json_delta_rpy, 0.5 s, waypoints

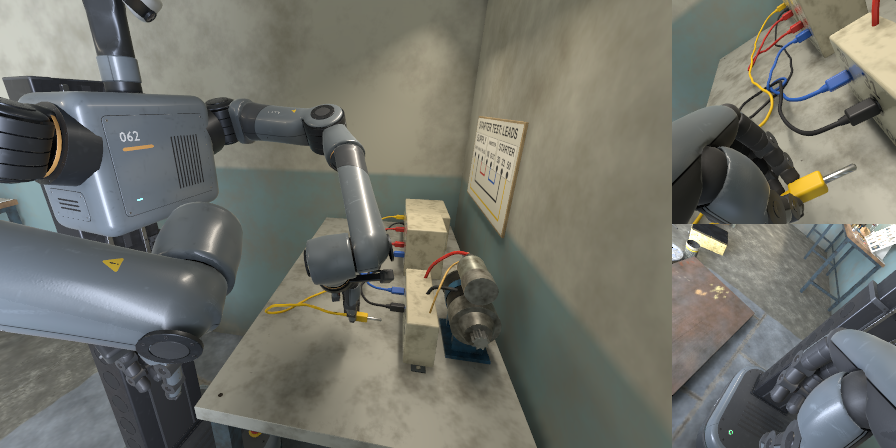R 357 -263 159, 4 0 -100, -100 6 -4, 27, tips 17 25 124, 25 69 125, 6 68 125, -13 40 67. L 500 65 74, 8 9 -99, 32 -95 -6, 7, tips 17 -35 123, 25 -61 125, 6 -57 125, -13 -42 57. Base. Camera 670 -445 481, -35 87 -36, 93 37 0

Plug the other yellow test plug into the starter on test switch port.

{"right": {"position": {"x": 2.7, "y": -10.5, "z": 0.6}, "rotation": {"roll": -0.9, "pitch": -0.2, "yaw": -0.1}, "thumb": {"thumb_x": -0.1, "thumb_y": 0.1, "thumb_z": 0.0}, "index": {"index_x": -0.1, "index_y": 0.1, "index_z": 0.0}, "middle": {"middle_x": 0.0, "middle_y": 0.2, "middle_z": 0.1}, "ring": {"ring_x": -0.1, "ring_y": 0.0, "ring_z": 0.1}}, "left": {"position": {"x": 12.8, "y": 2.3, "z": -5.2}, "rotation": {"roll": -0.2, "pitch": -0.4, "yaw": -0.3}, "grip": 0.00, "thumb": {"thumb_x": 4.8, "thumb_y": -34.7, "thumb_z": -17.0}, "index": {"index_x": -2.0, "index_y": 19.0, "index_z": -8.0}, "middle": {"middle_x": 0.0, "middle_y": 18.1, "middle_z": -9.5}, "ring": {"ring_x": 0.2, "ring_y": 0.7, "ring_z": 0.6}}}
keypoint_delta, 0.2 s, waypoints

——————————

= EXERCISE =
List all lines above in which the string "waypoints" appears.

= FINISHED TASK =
json_delta_rpy, 0.5 s, waypoints
keypoint_delta, 0.2 s, waypoints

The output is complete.